One of the many tools in an embedded software engineers toolkit is DMA or Direct-Memory Access. It’s a powerful method that allows the processor to hand off accessing memory to certain hardware subsystems ultimately freeing up a great amount of time for the main processor to do other tasks. Neopixels are also a great tool for hardware and firmware engineers alike. They are a very versatile and easily usable RGB LED which, when paired with DMA, can be a great and fun addition to any project.
What Are Neopixels?
Neopixels are digitally individually-addressable RGB leds. They can be daisy chained together which allows for the control of (theoretically) as many LEDs as you’d like. They are easily accessible with lots of example code and libraries which makes them very popular in the DIY community.

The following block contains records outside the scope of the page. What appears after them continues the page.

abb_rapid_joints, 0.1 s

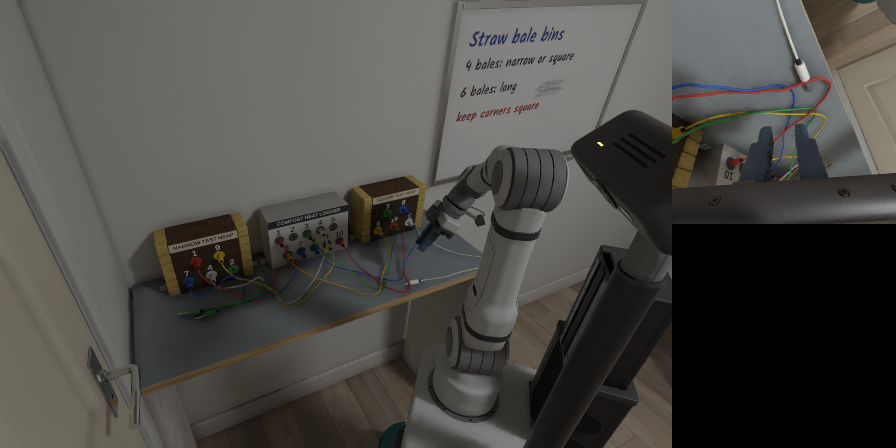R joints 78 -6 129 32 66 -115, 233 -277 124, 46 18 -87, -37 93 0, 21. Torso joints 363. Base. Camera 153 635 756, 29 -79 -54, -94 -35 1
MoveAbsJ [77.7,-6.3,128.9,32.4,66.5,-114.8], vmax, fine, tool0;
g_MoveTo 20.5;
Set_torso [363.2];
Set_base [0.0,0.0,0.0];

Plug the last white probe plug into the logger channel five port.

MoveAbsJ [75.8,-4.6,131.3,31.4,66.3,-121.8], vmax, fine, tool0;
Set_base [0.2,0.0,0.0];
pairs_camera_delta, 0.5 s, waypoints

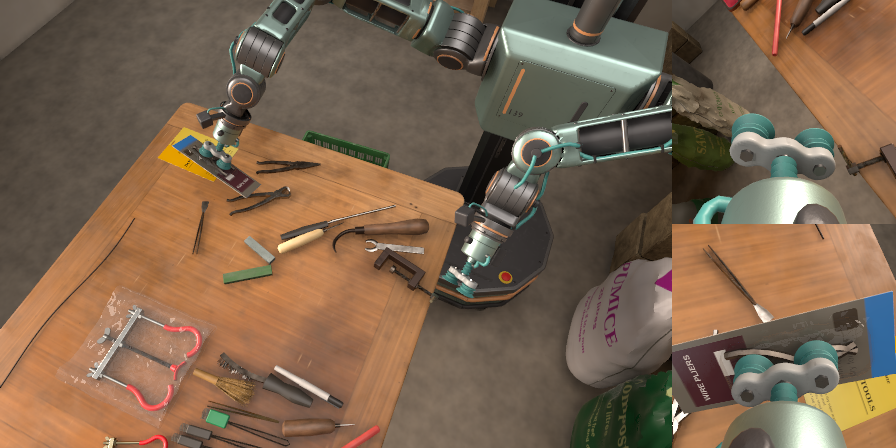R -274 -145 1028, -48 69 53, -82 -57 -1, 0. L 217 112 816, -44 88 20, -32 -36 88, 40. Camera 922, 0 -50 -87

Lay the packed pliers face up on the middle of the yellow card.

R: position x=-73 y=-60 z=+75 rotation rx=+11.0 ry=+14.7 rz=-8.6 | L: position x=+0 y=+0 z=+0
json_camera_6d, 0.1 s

On the downside, each neopixel takes up a few bytes of memory space and has a slow refresh rate (400Hz) making them not the best choice for persistence of vision projects or projects that require a high FPS.
How do Neopixels Work?
Each Neopixel consists of three leds (red, green, and blue) and a small LED control IC. Each neopixel is connected to the next over a single data pin. They use a cascade method of transferring data from one pixel to another. As the first neopixel receives each new byte of data it pushes a byte of data to the next neopixel in the series. This style of data transfer is heavily dependent on timing as there’s no clock signal. Each bit is represented by a full period of the data signal with a one or zero being dependent on the duty cycle of that signal. Once a neopixel hasn’t received any new data for a given period of time it lights up each of its LEDs accordingly.
What’s the Problem?
Neopixels are convenient and versatile in that they can be controlled over one data pin and can be strung together easily but they do come with some down sides. Firstly, each neopixel takes 3 bytes of data to control which could eat up a good chunk of memory if enough of them are being used. Depending on your system and the number of neopixels used this may or may not be a concern. The second, and more important downside is the neopixels slow refresh rate (400Hz). This makes them incapable of persistence of vision projects and projects that require high FPS. Due to them having a slower refresh rate they also take a lot of processor time to update which can cause issues if any other time sensitive tasks need to be accomplished. DMA is a great solution to this. It allows different hardware subsystems to directly access memory without the main processor having to help. DMA works great with communication and data transfer between different devices, especially in the case where a lot of data needs to be transferred.
What’s the Fix?
In the case of neopixels eating up a lot of memory the best fix for that is more memory. We advise switching to a microcontroller with more memory or even adding some extra external memory to your board. Now for the “neopixels slow refresh rate taking up too much processor time” problem, a combination of a SPI MOSI port and DMA can fix that right up. The total time to send one bit of data to a neopixel is 1.25µs, with the amount of time the signal is high and low varying depending on if a one or zero is being sent. At a speed of 6400kHz the SPI MOSI port can send one byte in 1.25µs. We can then use one byte of data sent over the SPI port to represent one bit of data for the neopixel. This means if we send 0xC0, the byte is high for 0.3125µs and low for 0.9375µs which is read as a zero by the neopixel. If 0xF8 is sent, the byte is high for 0.78125µs and low for 0.46875µs which is read as a 1 by the neopixel. Now that we have a way to easily represent ones and zeros in memory we can introduce DMA to the mix. All the main processor has to do is update the data stored in memory (keeping in mind each byte in memory is one bit to the neopixel) to get the color desired while the SPI port combined with DMA sends the data out. This will drastically reduce the time taken by the processor to control the neopixels and free the main processor up to take care of more important and time sensitive tasks. This method does take up quite a bit more memory, though, so is best for when the processor needs to accomplish many different tasks and memory space is readily available.